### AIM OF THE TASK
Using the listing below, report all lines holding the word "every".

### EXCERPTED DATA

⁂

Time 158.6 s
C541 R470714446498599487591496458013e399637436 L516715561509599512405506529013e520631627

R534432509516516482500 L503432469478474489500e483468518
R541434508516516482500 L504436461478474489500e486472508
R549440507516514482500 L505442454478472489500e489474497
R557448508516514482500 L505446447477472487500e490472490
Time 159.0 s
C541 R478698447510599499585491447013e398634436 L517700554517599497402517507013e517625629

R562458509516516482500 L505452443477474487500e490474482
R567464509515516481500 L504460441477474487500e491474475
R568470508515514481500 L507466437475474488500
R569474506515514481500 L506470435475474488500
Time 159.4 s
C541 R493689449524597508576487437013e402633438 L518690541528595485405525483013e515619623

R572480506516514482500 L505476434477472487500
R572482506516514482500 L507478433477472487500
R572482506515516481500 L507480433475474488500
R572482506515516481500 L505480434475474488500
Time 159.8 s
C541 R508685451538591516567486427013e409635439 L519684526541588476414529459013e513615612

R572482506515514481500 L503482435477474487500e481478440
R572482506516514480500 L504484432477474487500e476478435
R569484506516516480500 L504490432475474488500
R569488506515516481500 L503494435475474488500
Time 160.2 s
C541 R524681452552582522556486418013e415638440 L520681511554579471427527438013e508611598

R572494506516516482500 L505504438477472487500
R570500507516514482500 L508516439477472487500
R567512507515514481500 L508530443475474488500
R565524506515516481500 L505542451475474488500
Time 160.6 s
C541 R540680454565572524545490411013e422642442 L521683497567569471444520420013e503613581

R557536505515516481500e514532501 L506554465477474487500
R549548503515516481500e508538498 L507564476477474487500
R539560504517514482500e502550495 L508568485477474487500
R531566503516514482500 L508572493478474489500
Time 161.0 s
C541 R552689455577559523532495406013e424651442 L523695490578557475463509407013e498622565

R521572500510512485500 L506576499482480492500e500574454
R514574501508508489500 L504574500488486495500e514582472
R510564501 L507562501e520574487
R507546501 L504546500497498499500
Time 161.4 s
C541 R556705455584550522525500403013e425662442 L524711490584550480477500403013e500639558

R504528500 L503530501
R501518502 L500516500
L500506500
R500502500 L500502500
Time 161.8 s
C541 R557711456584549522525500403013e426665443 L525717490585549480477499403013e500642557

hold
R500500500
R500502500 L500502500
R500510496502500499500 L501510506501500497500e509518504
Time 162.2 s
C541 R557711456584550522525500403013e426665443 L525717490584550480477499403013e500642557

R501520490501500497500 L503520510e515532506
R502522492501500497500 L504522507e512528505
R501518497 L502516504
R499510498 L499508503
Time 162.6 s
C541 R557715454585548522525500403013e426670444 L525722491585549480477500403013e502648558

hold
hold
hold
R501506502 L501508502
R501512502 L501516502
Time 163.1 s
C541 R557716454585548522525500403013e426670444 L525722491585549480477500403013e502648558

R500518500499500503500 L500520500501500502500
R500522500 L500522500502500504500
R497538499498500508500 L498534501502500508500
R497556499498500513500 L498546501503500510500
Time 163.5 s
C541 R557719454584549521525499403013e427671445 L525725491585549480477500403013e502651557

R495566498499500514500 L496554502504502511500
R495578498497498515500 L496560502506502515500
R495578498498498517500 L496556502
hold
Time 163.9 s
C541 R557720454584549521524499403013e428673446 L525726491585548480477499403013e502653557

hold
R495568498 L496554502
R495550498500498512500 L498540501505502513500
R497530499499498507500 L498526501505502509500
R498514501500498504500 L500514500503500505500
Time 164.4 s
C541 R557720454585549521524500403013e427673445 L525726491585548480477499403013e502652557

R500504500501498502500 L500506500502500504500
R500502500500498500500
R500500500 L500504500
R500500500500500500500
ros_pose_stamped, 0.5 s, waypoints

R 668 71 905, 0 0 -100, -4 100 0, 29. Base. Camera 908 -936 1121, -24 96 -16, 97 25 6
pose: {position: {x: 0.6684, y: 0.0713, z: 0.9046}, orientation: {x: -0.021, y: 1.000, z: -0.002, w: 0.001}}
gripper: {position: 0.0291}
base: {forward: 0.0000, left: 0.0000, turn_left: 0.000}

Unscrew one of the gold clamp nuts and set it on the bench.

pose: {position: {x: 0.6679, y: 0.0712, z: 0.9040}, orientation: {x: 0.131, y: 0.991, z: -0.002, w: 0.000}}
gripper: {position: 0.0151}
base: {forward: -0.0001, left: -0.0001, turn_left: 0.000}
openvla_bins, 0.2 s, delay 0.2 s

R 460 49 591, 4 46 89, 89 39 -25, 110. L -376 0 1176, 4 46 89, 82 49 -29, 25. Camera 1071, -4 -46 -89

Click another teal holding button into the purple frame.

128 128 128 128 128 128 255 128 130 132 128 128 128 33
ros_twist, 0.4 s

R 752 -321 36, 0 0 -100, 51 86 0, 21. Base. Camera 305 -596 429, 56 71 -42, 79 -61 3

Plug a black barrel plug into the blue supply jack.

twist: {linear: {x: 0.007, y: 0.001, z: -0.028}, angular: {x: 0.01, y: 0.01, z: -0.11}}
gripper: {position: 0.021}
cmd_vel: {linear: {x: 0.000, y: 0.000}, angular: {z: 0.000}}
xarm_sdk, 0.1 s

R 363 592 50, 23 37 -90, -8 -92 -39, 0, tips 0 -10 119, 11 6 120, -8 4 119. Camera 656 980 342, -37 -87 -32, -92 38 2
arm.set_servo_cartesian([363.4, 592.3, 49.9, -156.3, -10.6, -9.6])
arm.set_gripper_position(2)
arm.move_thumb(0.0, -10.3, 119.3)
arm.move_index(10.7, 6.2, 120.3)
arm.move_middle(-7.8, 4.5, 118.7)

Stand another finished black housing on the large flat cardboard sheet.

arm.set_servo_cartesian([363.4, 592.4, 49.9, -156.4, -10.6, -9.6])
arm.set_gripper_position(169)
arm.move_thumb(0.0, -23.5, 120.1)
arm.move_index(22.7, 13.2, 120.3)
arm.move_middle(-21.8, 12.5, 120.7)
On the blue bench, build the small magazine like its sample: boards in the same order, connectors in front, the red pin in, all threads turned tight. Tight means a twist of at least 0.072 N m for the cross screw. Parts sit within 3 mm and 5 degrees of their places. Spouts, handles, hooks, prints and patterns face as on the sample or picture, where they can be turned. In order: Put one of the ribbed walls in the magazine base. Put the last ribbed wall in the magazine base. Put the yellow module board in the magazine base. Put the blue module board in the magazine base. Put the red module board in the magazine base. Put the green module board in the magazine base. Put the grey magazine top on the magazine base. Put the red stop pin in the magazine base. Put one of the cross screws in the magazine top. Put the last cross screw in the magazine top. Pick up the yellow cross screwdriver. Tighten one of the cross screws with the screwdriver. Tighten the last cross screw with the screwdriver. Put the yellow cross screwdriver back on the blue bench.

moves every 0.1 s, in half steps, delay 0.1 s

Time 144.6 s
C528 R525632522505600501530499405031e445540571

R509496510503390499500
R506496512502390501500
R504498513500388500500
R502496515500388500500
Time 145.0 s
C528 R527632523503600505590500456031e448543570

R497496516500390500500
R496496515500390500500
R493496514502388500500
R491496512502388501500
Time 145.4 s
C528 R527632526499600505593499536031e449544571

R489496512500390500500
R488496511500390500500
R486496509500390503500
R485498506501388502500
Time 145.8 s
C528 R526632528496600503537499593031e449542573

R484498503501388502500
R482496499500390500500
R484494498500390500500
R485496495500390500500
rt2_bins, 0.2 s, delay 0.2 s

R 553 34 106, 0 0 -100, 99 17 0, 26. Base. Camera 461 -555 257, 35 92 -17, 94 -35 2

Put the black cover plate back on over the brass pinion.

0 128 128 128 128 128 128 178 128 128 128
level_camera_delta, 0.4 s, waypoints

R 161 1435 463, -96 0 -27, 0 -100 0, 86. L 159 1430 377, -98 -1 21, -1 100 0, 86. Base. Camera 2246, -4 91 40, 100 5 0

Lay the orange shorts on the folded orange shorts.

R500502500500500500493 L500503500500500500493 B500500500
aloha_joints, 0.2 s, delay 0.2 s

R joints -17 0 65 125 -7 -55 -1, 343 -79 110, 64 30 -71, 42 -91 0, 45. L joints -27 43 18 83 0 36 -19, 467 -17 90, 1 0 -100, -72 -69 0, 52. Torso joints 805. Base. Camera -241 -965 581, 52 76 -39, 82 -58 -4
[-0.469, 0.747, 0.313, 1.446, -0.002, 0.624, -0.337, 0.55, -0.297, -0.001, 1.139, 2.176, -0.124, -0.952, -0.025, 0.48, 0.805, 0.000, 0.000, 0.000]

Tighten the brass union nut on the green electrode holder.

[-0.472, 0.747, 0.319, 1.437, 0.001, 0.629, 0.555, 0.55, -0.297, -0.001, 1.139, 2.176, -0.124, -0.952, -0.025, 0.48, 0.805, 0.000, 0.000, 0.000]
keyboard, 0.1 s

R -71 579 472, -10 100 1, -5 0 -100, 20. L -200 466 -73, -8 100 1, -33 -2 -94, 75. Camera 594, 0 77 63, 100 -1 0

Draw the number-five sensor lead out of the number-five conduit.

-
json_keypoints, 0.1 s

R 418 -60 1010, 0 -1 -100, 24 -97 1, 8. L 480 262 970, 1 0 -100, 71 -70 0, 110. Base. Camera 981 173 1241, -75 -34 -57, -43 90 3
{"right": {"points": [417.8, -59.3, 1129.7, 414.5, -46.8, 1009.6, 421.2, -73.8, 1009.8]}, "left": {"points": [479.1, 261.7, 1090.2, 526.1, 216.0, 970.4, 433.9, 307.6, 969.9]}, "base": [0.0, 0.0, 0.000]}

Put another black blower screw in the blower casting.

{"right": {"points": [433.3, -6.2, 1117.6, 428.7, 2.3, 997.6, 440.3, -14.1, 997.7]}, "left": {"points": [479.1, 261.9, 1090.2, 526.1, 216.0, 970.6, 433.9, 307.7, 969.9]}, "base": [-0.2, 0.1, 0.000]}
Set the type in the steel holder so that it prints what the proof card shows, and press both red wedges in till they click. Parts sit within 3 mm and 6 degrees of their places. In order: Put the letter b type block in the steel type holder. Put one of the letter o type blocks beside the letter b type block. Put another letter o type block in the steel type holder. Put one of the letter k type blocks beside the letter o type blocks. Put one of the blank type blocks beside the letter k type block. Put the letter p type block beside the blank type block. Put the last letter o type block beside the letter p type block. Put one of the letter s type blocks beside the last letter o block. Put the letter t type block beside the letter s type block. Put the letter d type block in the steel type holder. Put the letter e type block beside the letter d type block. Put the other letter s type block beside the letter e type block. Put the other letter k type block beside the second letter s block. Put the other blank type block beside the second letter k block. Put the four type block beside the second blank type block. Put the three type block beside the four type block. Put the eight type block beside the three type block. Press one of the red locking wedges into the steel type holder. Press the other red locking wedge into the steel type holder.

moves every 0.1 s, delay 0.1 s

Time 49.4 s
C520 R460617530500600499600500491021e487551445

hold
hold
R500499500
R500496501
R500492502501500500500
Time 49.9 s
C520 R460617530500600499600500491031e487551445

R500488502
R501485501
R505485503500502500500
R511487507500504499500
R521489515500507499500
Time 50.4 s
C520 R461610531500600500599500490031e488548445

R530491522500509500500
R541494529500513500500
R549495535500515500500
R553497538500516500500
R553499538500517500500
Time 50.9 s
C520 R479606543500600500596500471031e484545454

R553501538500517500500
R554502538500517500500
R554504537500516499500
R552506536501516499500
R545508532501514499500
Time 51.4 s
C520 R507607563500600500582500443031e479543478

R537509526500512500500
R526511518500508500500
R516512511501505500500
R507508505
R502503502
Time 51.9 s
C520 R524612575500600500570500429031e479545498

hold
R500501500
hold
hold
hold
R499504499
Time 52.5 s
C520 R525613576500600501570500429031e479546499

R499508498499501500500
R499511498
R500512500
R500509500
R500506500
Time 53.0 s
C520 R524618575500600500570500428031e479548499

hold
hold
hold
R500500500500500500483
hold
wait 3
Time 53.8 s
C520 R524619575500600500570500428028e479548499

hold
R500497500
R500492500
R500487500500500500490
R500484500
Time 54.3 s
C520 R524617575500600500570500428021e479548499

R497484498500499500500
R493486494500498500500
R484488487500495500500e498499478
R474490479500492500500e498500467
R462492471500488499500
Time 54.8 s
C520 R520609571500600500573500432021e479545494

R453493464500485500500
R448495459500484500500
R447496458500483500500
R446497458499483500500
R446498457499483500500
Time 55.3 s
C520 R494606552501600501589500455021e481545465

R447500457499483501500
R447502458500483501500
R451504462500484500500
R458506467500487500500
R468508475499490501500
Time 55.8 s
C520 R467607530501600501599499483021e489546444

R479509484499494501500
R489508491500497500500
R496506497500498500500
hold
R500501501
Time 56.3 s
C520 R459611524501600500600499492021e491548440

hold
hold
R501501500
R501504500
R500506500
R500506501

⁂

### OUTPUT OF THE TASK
moves every 0.1 s, in half steps, delay 0.1 s
moves every 0.1 s, delay 0.1 s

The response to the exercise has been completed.